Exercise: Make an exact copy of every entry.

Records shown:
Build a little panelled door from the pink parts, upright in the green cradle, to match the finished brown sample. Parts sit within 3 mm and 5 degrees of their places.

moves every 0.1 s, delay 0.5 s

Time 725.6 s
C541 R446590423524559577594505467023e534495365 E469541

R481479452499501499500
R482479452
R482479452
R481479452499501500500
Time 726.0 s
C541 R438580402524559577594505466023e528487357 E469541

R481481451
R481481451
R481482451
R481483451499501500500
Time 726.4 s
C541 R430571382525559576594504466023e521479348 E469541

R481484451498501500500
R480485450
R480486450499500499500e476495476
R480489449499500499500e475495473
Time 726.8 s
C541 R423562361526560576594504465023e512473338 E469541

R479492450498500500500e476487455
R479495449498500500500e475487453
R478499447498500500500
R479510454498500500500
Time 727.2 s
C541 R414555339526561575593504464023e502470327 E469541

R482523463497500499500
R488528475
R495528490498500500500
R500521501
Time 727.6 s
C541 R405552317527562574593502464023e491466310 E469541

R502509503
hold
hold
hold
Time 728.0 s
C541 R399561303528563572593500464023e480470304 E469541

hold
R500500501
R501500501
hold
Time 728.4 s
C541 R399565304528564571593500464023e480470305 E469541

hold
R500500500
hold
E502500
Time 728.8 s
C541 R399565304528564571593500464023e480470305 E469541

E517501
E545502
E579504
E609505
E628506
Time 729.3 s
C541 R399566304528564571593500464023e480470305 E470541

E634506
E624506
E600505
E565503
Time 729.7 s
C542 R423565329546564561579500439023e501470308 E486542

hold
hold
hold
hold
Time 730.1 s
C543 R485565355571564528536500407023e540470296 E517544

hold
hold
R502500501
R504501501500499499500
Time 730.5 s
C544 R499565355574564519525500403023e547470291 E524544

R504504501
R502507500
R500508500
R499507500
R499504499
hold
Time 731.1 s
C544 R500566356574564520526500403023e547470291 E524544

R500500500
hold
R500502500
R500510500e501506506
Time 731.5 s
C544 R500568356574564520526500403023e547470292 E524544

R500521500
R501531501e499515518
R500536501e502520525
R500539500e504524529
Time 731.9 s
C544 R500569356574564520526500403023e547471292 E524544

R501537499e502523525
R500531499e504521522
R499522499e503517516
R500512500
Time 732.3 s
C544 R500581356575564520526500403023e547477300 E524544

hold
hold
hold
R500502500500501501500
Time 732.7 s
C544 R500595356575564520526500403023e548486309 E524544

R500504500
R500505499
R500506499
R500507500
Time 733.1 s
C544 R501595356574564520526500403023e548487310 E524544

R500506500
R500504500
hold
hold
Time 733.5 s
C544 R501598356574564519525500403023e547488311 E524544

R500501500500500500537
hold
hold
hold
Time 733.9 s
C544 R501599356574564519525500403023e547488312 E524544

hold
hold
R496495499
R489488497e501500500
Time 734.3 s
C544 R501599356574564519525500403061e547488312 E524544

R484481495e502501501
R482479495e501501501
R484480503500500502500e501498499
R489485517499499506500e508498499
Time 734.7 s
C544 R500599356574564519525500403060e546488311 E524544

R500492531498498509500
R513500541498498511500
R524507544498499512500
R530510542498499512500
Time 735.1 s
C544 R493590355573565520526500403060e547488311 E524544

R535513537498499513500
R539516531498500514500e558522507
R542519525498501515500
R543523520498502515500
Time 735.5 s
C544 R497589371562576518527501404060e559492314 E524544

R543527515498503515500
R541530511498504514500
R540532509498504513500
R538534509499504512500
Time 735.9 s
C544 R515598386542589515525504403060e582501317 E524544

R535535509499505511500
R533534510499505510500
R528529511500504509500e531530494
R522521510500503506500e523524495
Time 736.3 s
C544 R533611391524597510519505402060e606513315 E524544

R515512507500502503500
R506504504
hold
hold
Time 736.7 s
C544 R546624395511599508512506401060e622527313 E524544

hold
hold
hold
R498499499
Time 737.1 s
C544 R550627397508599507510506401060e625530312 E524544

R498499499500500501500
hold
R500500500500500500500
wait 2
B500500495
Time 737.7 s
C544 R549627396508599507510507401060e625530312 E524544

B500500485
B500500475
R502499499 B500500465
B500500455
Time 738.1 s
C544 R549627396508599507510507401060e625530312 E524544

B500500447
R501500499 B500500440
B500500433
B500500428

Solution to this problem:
Build a little panelled door from the pink parts, upright in the green cradle, to match the finished brown sample. Parts sit within 3 mm and 5 degrees of their places.

moves every 0.1 s, delay 0.5 s

Time 725.6 s
C541 R446590423524559577594505467023e534495365 E469541

R481479452499501499500
R482479452
R482479452
R481479452499501500500
Time 726.0 s
C541 R438580402524559577594505466023e528487357 E469541

R481481451
R481481451
R481482451
R481483451499501500500
Time 726.4 s
C541 R430571382525559576594504466023e521479348 E469541

R481484451498501500500
R480485450
R480486450499500499500e476495476
R480489449499500499500e475495473
Time 726.8 s
C541 R423562361526560576594504465023e512473338 E469541

R479492450498500500500e476487455
R479495449498500500500e475487453
R478499447498500500500
R479510454498500500500
Time 727.2 s
C541 R414555339526561575593504464023e502470327 E469541

R482523463497500499500
R488528475
R495528490498500500500
R500521501
Time 727.6 s
C541 R405552317527562574593502464023e491466310 E469541

R502509503
hold
hold
hold
Time 728.0 s
C541 R399561303528563572593500464023e480470304 E469541

hold
R500500501
R501500501
hold
Time 728.4 s
C541 R399565304528564571593500464023e480470305 E469541

hold
R500500500
hold
E502500
Time 728.8 s
C541 R399565304528564571593500464023e480470305 E469541

E517501
E545502
E579504
E609505
E628506
Time 729.3 s
C541 R399566304528564571593500464023e480470305 E470541

E634506
E624506
E600505
E565503
Time 729.7 s
C542 R423565329546564561579500439023e501470308 E486542

hold
hold
hold
hold
Time 730.1 s
C543 R485565355571564528536500407023e540470296 E517544

hold
hold
R502500501
R504501501500499499500
Time 730.5 s
C544 R499565355574564519525500403023e547470291 E524544

R504504501
R502507500
R500508500
R499507500
R499504499
hold
Time 731.1 s
C544 R500566356574564520526500403023e547470291 E524544

R500500500
hold
R500502500
R500510500e501506506
Time 731.5 s
C544 R500568356574564520526500403023e547470292 E524544

R500521500
R501531501e499515518
R500536501e502520525
R500539500e504524529
Time 731.9 s
C544 R500569356574564520526500403023e547471292 E524544

R501537499e502523525
R500531499e504521522
R499522499e503517516
R500512500
Time 732.3 s
C544 R500581356575564520526500403023e547477300 E524544

hold
hold
hold
R500502500500501501500
Time 732.7 s
C544 R500595356575564520526500403023e548486309 E524544

R500504500
R500505499
R500506499
R500507500
Time 733.1 s
C544 R501595356574564520526500403023e548487310 E524544

R500506500
R500504500
hold
hold
Time 733.5 s
C544 R501598356574564519525500403023e547488311 E524544

R500501500500500500537
hold
hold
hold
Time 733.9 s
C544 R501599356574564519525500403023e547488312 E524544

hold
hold
R496495499
R489488497e501500500
Time 734.3 s
C544 R501599356574564519525500403061e547488312 E524544

R484481495e502501501
R482479495e501501501
R484480503500500502500e501498499
R489485517499499506500e508498499
Time 734.7 s
C544 R500599356574564519525500403060e546488311 E524544

R500492531498498509500
R513500541498498511500
R524507544498499512500
R530510542498499512500
Time 735.1 s
C544 R493590355573565520526500403060e547488311 E524544

R535513537498499513500
R539516531498500514500e558522507
R542519525498501515500
R543523520498502515500
Time 735.5 s
C544 R497589371562576518527501404060e559492314 E524544

R543527515498503515500
R541530511498504514500
R540532509498504513500
R538534509499504512500
Time 735.9 s
C544 R515598386542589515525504403060e582501317 E524544

R535535509499505511500
R533534510499505510500
R528529511500504509500e531530494
R522521510500503506500e523524495
Time 736.3 s
C544 R533611391524597510519505402060e606513315 E524544

R515512507500502503500
R506504504
hold
hold
Time 736.7 s
C544 R546624395511599508512506401060e622527313 E524544

hold
hold
hold
R498499499
Time 737.1 s
C544 R550627397508599507510506401060e625530312 E524544

R498499499500500501500
hold
R500500500500500500500
wait 2
B500500495
Time 737.7 s
C544 R549627396508599507510507401060e625530312 E524544

B500500485
B500500475
R502499499 B500500465
B500500455
Time 738.1 s
C544 R549627396508599507510507401060e625530312 E524544

B500500447
R501500499 B500500440
B500500433
B500500428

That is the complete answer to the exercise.